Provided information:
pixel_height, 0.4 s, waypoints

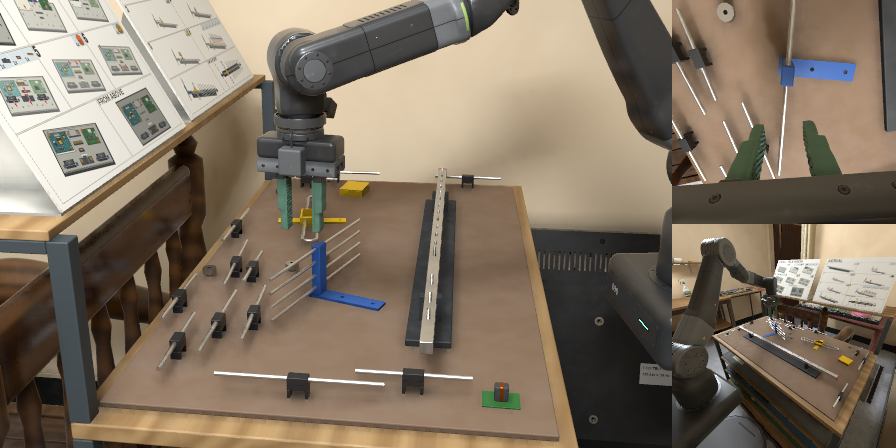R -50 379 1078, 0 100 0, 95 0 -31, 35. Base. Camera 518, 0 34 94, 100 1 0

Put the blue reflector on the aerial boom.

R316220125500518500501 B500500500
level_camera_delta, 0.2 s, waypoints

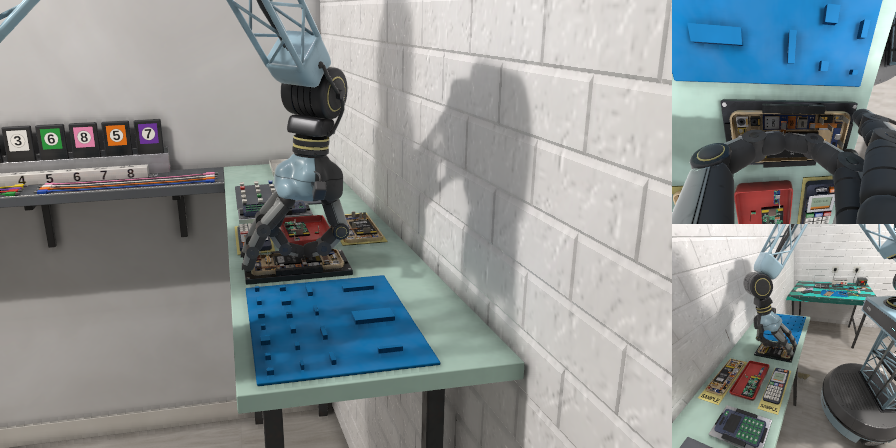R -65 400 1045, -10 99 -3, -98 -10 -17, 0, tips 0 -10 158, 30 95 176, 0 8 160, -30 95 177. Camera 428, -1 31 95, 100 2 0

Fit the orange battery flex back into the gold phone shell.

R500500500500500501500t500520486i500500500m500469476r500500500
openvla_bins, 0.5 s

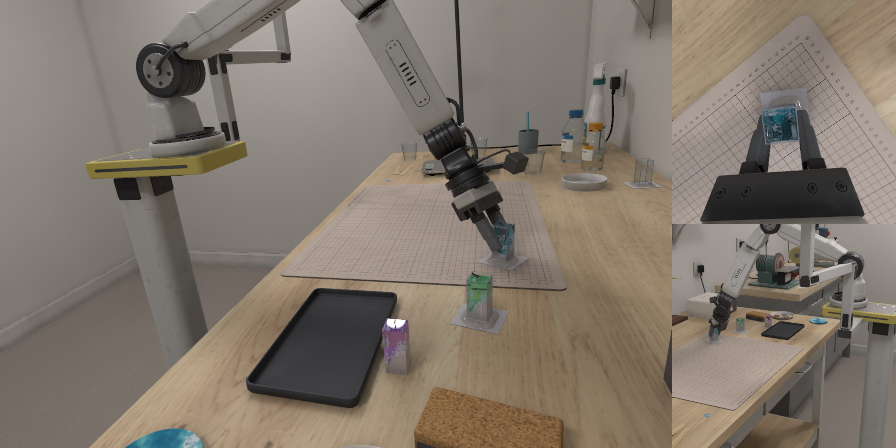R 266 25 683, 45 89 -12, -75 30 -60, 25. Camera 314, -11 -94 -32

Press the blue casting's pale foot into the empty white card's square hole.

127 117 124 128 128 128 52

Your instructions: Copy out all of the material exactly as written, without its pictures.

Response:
pixel_height, 0.4 s, waypoints

R -50 379 1078, 0 100 0, 95 0 -31, 35. Base. Camera 518, 0 34 94, 100 1 0

Put the blue reflector on the aerial boom.

R316220125500518500501 B500500500
level_camera_delta, 0.2 s, waypoints

R -65 400 1045, -10 99 -3, -98 -10 -17, 0, tips 0 -10 158, 30 95 176, 0 8 160, -30 95 177. Camera 428, -1 31 95, 100 2 0

Fit the orange battery flex back into the gold phone shell.

R500500500500500501500t500520486i500500500m500469476r500500500
openvla_bins, 0.5 s

R 266 25 683, 45 89 -12, -75 30 -60, 25. Camera 314, -11 -94 -32

Press the blue casting's pale foot into the empty white card's square hole.

127 117 124 128 128 128 52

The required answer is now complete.